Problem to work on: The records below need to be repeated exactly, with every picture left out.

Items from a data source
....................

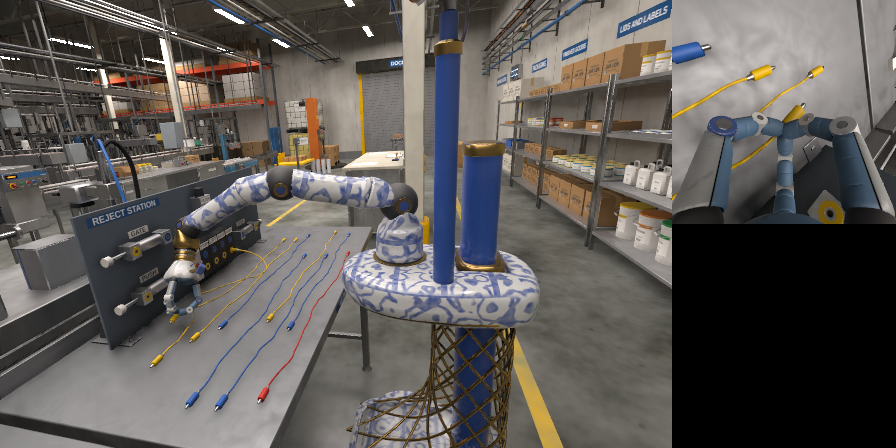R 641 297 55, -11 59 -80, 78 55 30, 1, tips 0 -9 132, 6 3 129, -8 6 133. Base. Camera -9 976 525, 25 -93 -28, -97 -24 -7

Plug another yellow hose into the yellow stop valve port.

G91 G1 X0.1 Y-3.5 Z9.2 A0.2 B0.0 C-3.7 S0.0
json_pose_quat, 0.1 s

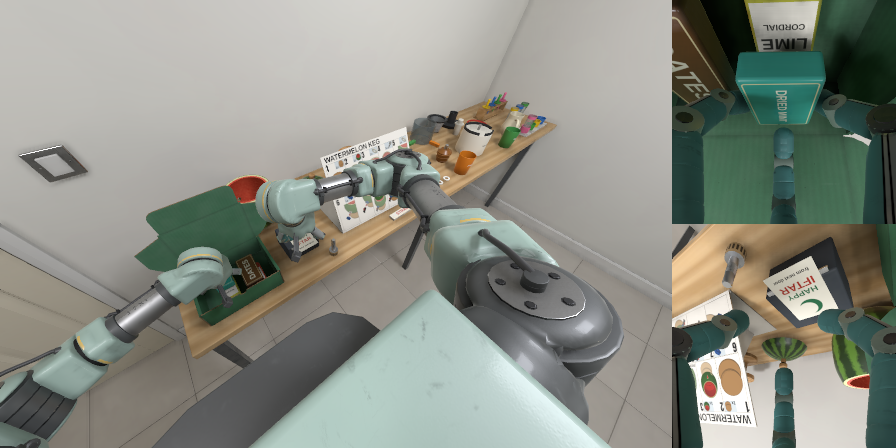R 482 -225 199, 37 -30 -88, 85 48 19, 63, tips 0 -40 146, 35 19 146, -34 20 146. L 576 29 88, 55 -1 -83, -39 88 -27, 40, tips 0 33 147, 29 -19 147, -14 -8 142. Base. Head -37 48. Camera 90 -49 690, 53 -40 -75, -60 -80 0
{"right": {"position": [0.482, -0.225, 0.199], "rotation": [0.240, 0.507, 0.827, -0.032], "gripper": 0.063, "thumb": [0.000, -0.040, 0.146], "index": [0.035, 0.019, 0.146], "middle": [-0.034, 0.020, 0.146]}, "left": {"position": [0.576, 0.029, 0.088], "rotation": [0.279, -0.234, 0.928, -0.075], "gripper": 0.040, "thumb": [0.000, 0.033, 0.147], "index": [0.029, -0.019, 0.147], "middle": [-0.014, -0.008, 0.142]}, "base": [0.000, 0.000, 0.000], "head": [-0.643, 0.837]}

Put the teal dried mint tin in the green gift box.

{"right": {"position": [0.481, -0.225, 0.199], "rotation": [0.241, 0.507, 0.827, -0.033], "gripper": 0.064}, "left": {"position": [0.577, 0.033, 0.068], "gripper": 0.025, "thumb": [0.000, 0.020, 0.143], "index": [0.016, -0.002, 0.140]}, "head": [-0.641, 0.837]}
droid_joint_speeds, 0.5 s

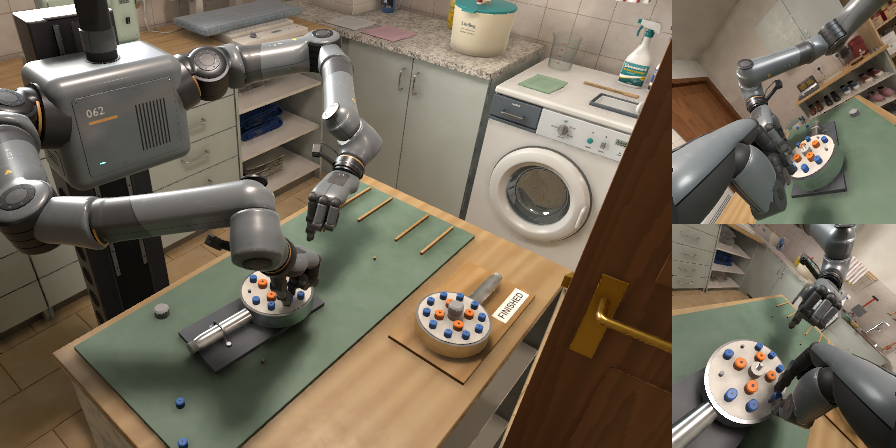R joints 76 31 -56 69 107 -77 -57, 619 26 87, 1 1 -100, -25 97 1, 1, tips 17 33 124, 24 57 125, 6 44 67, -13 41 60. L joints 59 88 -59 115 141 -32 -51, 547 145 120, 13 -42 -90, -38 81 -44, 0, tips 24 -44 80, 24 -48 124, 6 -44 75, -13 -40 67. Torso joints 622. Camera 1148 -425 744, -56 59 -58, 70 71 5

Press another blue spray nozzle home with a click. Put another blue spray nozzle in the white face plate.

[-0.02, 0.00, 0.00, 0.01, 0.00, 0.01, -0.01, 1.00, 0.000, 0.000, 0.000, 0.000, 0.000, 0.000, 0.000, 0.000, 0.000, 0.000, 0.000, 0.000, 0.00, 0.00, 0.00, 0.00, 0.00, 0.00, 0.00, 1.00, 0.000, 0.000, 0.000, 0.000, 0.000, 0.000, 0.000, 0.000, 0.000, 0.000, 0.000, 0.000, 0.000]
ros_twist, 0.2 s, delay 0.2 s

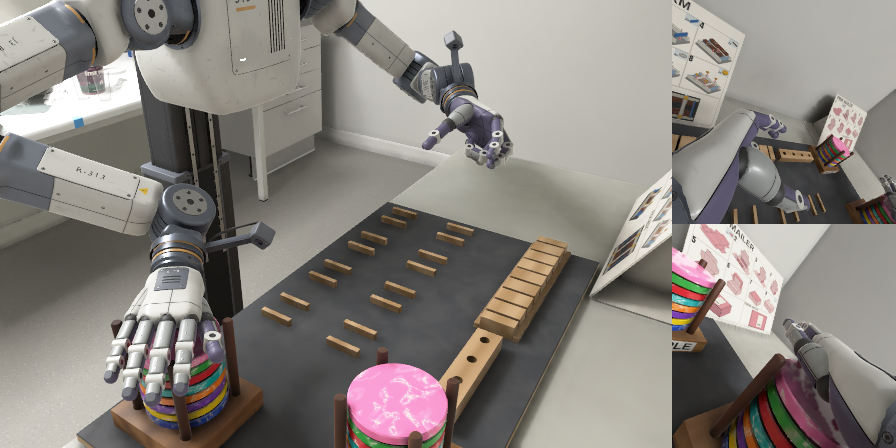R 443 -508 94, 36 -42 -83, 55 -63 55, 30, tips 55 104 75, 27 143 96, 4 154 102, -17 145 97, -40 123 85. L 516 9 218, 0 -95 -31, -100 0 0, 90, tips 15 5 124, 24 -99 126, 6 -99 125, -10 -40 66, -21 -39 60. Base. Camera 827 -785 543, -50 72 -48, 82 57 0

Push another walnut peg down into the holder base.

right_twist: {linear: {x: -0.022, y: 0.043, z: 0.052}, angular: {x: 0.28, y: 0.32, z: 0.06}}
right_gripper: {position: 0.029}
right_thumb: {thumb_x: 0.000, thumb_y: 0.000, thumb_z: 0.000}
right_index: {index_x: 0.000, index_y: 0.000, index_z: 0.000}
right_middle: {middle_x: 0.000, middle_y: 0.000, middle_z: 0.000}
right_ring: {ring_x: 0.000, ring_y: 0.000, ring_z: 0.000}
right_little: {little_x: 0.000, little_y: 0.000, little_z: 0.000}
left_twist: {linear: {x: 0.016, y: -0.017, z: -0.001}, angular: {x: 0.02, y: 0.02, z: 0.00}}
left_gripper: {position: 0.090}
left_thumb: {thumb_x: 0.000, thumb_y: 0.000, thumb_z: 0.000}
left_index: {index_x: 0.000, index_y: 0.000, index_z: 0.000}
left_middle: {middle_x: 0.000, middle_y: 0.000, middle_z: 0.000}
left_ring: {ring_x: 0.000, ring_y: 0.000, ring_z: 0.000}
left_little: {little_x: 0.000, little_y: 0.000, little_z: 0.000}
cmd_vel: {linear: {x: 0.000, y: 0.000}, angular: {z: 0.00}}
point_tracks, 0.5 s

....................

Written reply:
R 641 297 55, -11 59 -80, 78 55 30, 1, tips 0 -9 132, 6 3 129, -8 6 133. Base. Camera -9 976 525, 25 -93 -28, -97 -24 -7

Plug another yellow hose into the yellow stop valve port.

G91 G1 X0.1 Y-3.5 Z9.2 A0.2 B0.0 C-3.7 S0.0
json_pose_quat, 0.1 s

R 482 -225 199, 37 -30 -88, 85 48 19, 63, tips 0 -40 146, 35 19 146, -34 20 146. L 576 29 88, 55 -1 -83, -39 88 -27, 40, tips 0 33 147, 29 -19 147, -14 -8 142. Base. Head -37 48. Camera 90 -49 690, 53 -40 -75, -60 -80 0
{"right": {"position": [0.482, -0.225, 0.199], "rotation": [0.240, 0.507, 0.827, -0.032], "gripper": 0.063, "thumb": [0.000, -0.040, 0.146], "index": [0.035, 0.019, 0.146], "middle": [-0.034, 0.020, 0.146]}, "left": {"position": [0.576, 0.029, 0.088], "rotation": [0.279, -0.234, 0.928, -0.075], "gripper": 0.040, "thumb": [0.000, 0.033, 0.147], "index": [0.029, -0.019, 0.147], "middle": [-0.014, -0.008, 0.142]}, "base": [0.000, 0.000, 0.000], "head": [-0.643, 0.837]}

Put the teal dried mint tin in the green gift box.

{"right": {"position": [0.481, -0.225, 0.199], "rotation": [0.241, 0.507, 0.827, -0.033], "gripper": 0.064}, "left": {"position": [0.577, 0.033, 0.068], "gripper": 0.025, "thumb": [0.000, 0.020, 0.143], "index": [0.016, -0.002, 0.140]}, "head": [-0.641, 0.837]}
droid_joint_speeds, 0.5 s

R joints 76 31 -56 69 107 -77 -57, 619 26 87, 1 1 -100, -25 97 1, 1, tips 17 33 124, 24 57 125, 6 44 67, -13 41 60. L joints 59 88 -59 115 141 -32 -51, 547 145 120, 13 -42 -90, -38 81 -44, 0, tips 24 -44 80, 24 -48 124, 6 -44 75, -13 -40 67. Torso joints 622. Camera 1148 -425 744, -56 59 -58, 70 71 5

Press another blue spray nozzle home with a click. Put another blue spray nozzle in the white face plate.

[-0.02, 0.00, 0.00, 0.01, 0.00, 0.01, -0.01, 1.00, 0.000, 0.000, 0.000, 0.000, 0.000, 0.000, 0.000, 0.000, 0.000, 0.000, 0.000, 0.000, 0.00, 0.00, 0.00, 0.00, 0.00, 0.00, 0.00, 1.00, 0.000, 0.000, 0.000, 0.000, 0.000, 0.000, 0.000, 0.000, 0.000, 0.000, 0.000, 0.000, 0.000]
ros_twist, 0.2 s, delay 0.2 s

R 443 -508 94, 36 -42 -83, 55 -63 55, 30, tips 55 104 75, 27 143 96, 4 154 102, -17 145 97, -40 123 85. L 516 9 218, 0 -95 -31, -100 0 0, 90, tips 15 5 124, 24 -99 126, 6 -99 125, -10 -40 66, -21 -39 60. Base. Camera 827 -785 543, -50 72 -48, 82 57 0

Push another walnut peg down into the holder base.

right_twist: {linear: {x: -0.022, y: 0.043, z: 0.052}, angular: {x: 0.28, y: 0.32, z: 0.06}}
right_gripper: {position: 0.029}
right_thumb: {thumb_x: 0.000, thumb_y: 0.000, thumb_z: 0.000}
right_index: {index_x: 0.000, index_y: 0.000, index_z: 0.000}
right_middle: {middle_x: 0.000, middle_y: 0.000, middle_z: 0.000}
right_ring: {ring_x: 0.000, ring_y: 0.000, ring_z: 0.000}
right_little: {little_x: 0.000, little_y: 0.000, little_z: 0.000}
left_twist: {linear: {x: 0.016, y: -0.017, z: -0.001}, angular: {x: 0.02, y: 0.02, z: 0.00}}
left_gripper: {position: 0.090}
left_thumb: {thumb_x: 0.000, thumb_y: 0.000, thumb_z: 0.000}
left_index: {index_x: 0.000, index_y: 0.000, index_z: 0.000}
left_middle: {middle_x: 0.000, middle_y: 0.000, middle_z: 0.000}
left_ring: {ring_x: 0.000, ring_y: 0.000, ring_z: 0.000}
left_little: {little_x: 0.000, little_y: 0.000, little_z: 0.000}
cmd_vel: {linear: {x: 0.000, y: 0.000}, angular: {z: 0.00}}
point_tracks, 0.5 s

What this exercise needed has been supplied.